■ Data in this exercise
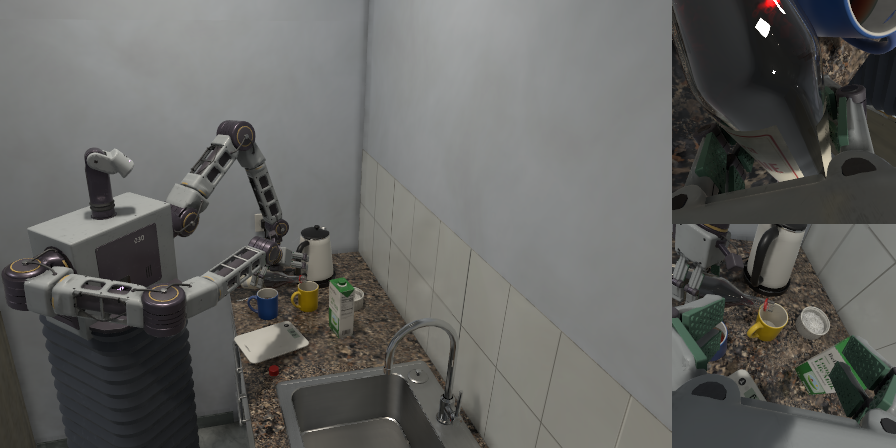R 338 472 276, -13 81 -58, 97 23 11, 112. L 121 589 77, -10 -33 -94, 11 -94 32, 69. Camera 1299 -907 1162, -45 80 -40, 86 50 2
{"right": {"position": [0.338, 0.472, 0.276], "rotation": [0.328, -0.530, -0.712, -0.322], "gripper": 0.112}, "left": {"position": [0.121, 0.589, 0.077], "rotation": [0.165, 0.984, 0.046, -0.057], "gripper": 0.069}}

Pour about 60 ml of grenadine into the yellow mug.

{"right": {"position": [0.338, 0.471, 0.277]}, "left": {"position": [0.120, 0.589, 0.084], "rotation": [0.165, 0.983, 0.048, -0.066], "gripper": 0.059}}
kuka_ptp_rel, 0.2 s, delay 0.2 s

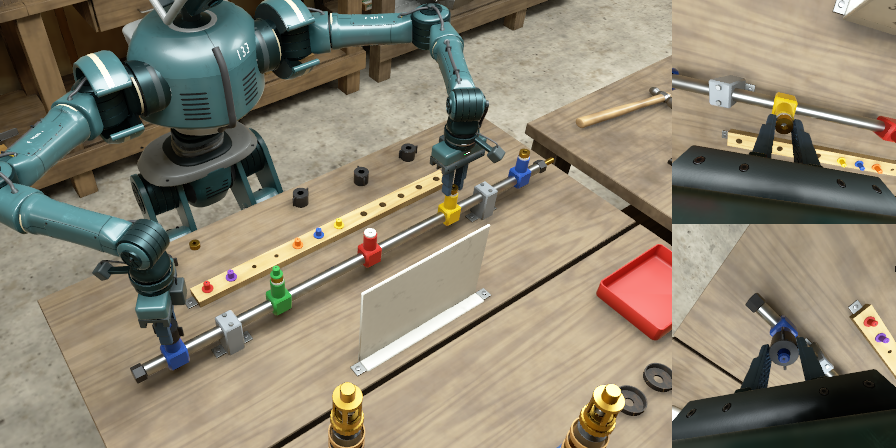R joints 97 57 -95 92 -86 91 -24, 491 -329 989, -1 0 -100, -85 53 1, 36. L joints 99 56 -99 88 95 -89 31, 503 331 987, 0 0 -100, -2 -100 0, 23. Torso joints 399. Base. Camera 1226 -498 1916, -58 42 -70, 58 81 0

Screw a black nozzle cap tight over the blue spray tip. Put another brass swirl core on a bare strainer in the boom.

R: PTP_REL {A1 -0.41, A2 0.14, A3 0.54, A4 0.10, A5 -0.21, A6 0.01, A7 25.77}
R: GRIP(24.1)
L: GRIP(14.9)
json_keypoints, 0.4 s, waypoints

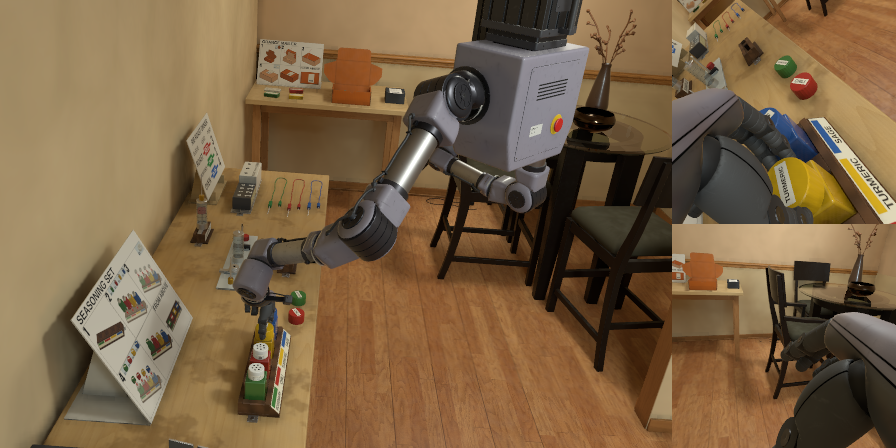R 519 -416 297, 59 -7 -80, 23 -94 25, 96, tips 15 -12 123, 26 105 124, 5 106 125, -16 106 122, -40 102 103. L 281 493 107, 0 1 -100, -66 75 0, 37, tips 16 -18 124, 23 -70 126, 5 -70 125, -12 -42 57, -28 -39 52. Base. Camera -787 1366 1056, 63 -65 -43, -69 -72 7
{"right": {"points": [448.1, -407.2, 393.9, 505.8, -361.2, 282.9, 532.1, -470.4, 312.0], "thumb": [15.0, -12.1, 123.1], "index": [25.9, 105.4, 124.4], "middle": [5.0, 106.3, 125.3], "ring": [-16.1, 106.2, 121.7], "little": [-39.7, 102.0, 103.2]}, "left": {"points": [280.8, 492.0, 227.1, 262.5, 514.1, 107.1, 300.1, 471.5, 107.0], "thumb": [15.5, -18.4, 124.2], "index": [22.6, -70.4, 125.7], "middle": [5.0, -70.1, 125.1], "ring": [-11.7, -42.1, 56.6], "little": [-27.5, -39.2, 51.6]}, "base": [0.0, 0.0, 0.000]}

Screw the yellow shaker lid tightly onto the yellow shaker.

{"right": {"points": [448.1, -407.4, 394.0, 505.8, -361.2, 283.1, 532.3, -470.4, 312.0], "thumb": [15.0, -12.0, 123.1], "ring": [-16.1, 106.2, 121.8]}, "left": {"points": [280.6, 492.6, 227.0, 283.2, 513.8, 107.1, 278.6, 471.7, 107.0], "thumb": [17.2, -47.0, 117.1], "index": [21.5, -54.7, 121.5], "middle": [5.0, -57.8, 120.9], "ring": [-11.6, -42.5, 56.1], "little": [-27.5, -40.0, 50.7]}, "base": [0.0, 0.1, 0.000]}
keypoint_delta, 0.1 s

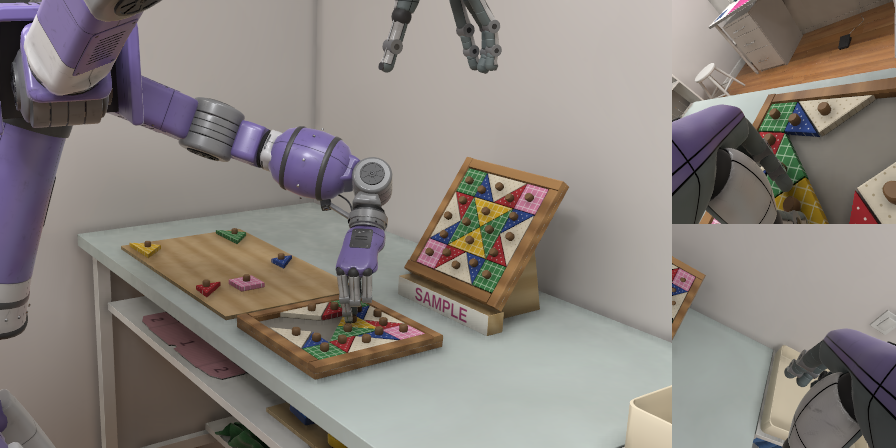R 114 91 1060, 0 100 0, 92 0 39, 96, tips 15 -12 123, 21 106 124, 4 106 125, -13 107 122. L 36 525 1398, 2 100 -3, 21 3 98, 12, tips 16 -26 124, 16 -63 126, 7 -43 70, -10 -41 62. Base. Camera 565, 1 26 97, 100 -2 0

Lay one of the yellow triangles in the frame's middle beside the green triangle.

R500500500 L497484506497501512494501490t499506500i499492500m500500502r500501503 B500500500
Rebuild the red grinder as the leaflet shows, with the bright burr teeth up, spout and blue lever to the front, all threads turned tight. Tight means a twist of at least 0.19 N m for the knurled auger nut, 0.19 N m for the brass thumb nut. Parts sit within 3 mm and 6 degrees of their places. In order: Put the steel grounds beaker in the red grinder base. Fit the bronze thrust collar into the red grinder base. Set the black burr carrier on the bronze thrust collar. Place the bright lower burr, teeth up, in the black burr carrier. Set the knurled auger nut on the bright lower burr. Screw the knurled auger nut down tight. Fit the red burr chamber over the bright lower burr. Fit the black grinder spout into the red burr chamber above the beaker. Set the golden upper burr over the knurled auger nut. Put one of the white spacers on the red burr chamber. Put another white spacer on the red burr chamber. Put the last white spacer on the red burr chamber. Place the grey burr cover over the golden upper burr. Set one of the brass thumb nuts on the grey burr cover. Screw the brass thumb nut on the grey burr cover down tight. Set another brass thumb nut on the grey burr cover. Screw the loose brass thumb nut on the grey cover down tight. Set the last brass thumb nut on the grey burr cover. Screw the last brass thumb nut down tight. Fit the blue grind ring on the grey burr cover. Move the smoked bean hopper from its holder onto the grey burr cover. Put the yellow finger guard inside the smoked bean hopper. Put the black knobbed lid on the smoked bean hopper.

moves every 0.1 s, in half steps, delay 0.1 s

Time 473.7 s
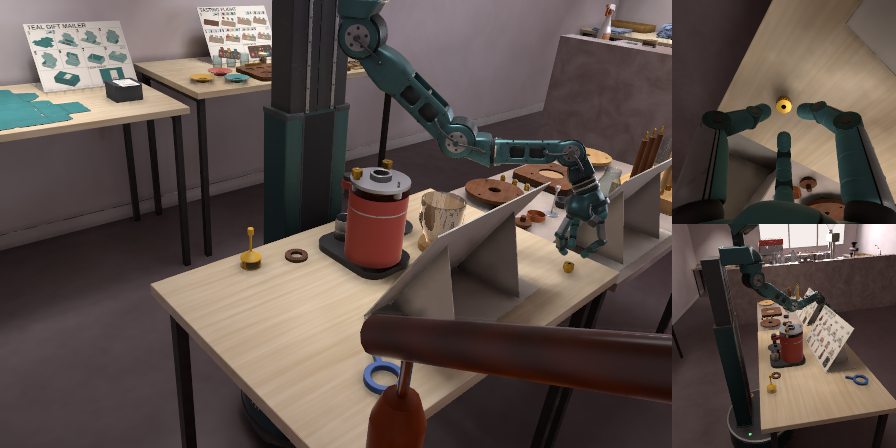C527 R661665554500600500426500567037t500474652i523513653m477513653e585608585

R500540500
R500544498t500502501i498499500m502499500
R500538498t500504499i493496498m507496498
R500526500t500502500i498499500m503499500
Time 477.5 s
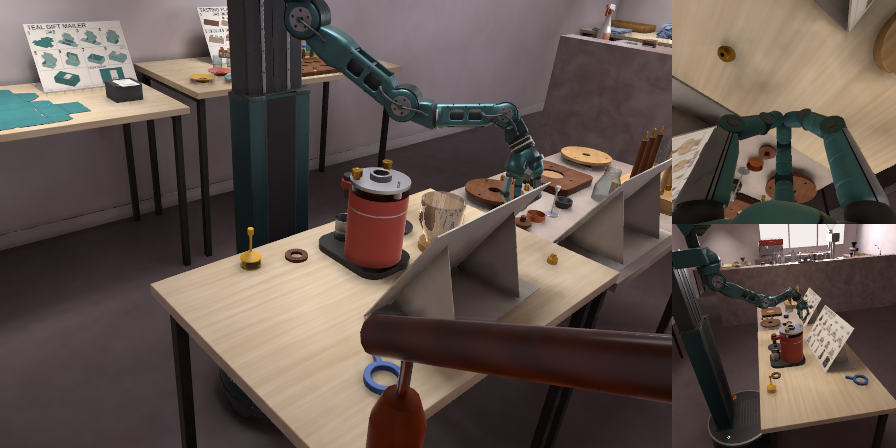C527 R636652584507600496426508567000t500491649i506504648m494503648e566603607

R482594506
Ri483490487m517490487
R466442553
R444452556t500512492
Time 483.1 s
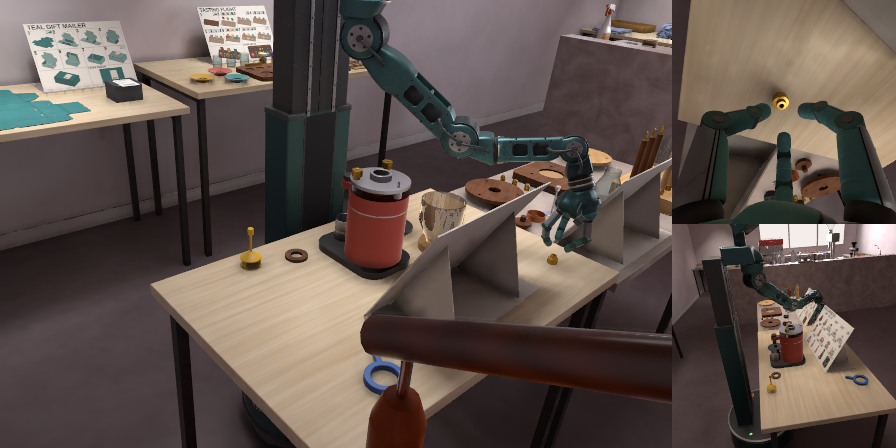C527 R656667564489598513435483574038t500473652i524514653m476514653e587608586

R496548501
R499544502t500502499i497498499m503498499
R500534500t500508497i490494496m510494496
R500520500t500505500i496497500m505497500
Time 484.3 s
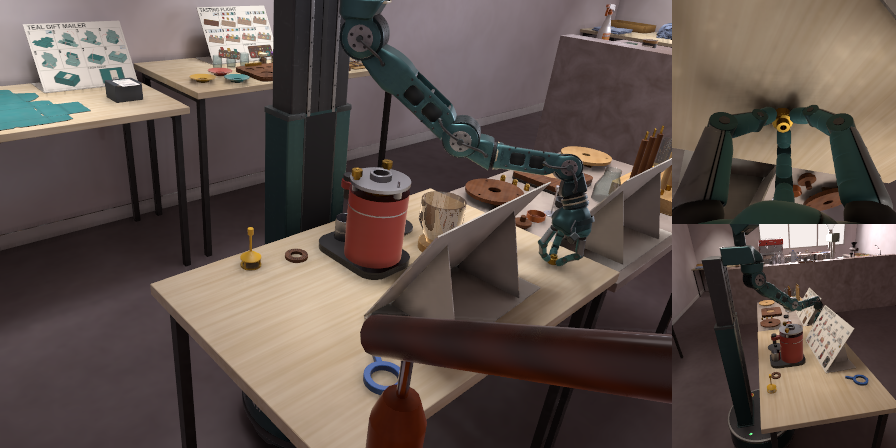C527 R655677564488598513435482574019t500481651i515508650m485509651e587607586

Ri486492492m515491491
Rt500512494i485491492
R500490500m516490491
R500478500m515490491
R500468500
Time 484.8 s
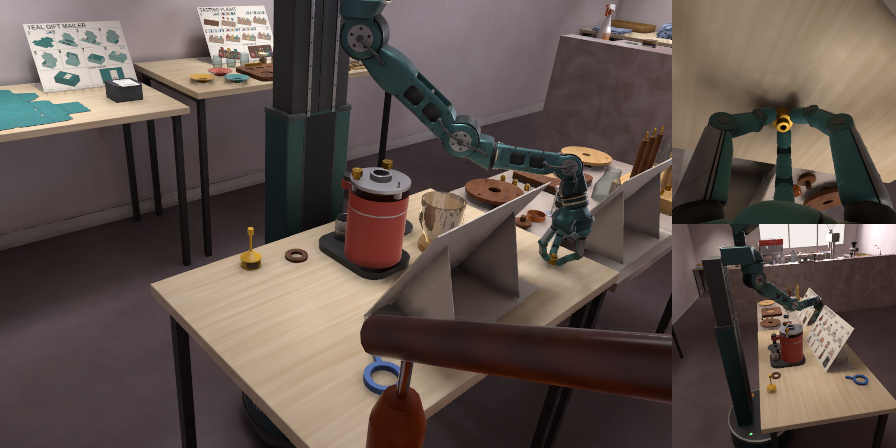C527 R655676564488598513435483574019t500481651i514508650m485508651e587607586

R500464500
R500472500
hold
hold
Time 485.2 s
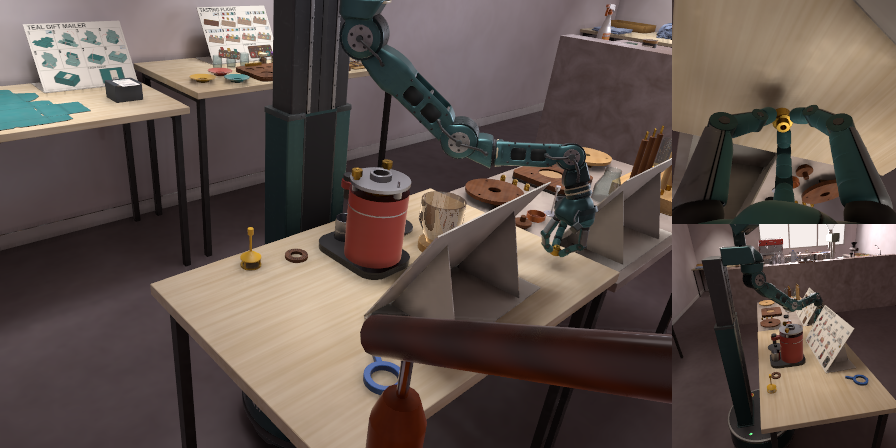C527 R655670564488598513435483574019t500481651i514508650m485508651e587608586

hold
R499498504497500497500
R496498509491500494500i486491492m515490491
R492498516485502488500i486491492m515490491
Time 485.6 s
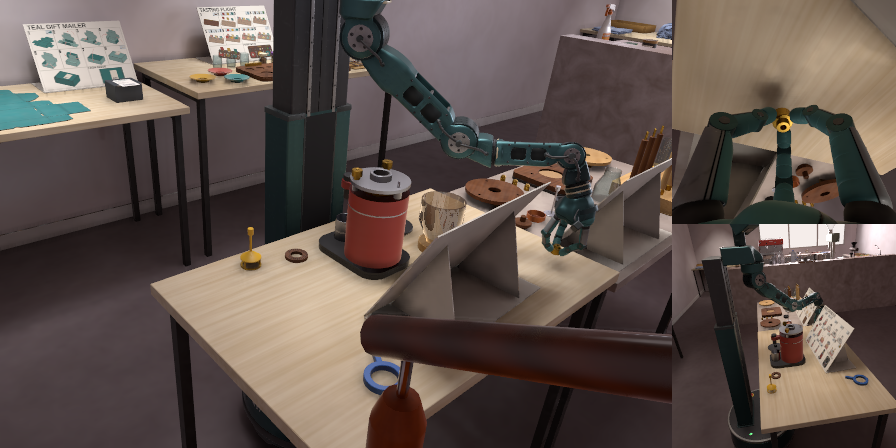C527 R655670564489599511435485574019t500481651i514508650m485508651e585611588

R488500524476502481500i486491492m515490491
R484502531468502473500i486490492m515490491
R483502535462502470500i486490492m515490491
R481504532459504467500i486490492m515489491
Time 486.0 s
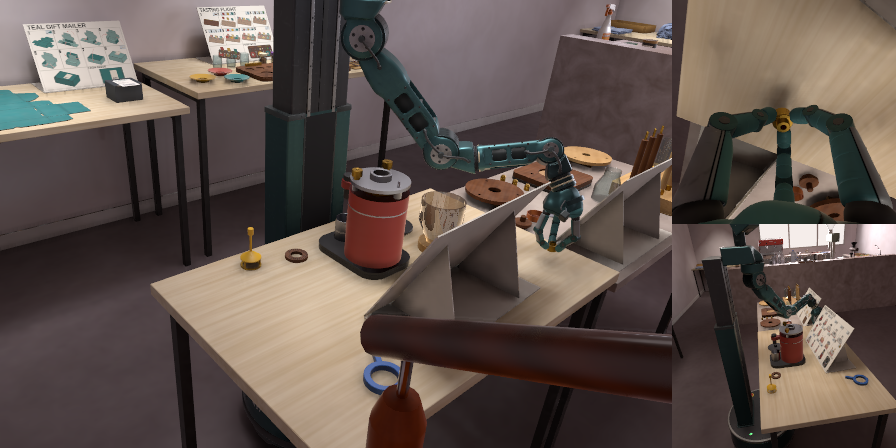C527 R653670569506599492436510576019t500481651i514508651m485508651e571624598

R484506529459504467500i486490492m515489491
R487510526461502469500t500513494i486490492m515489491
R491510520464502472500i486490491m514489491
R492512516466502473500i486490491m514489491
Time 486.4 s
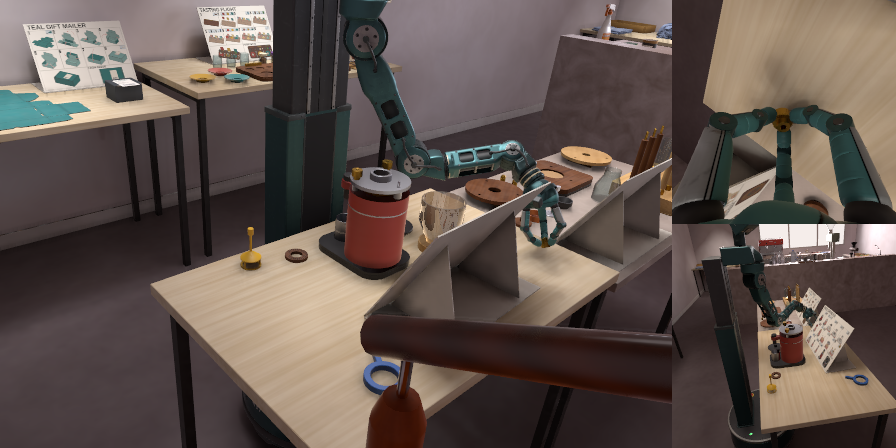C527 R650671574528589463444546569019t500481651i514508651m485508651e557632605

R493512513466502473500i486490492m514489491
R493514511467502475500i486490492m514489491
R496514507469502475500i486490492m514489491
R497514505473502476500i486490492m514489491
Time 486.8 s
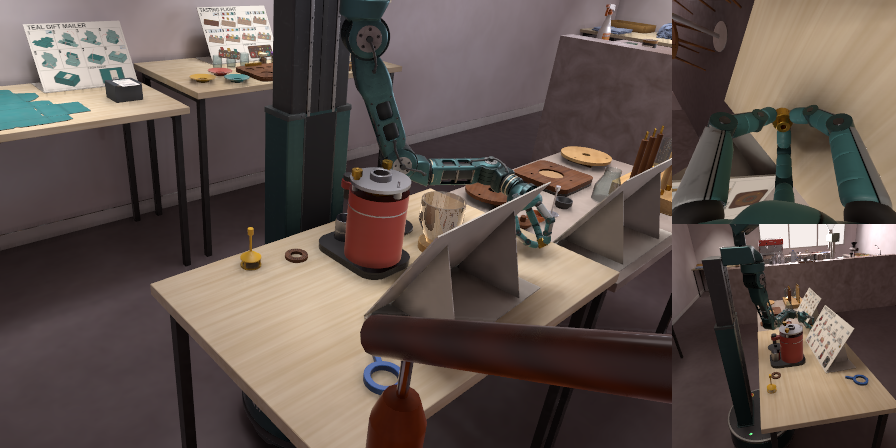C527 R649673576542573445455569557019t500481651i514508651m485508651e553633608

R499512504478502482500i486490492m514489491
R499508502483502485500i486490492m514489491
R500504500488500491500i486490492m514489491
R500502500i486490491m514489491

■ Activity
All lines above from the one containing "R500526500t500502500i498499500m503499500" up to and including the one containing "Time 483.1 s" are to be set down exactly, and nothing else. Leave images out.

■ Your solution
R500526500t500502500i498499500m503499500
Time 477.5 s
C527 R636652584507600496426508567000t500491649i506504648m494503648e566603607

R482594506
Ri483490487m517490487
R466442553
R444452556t500512492
Time 483.1 s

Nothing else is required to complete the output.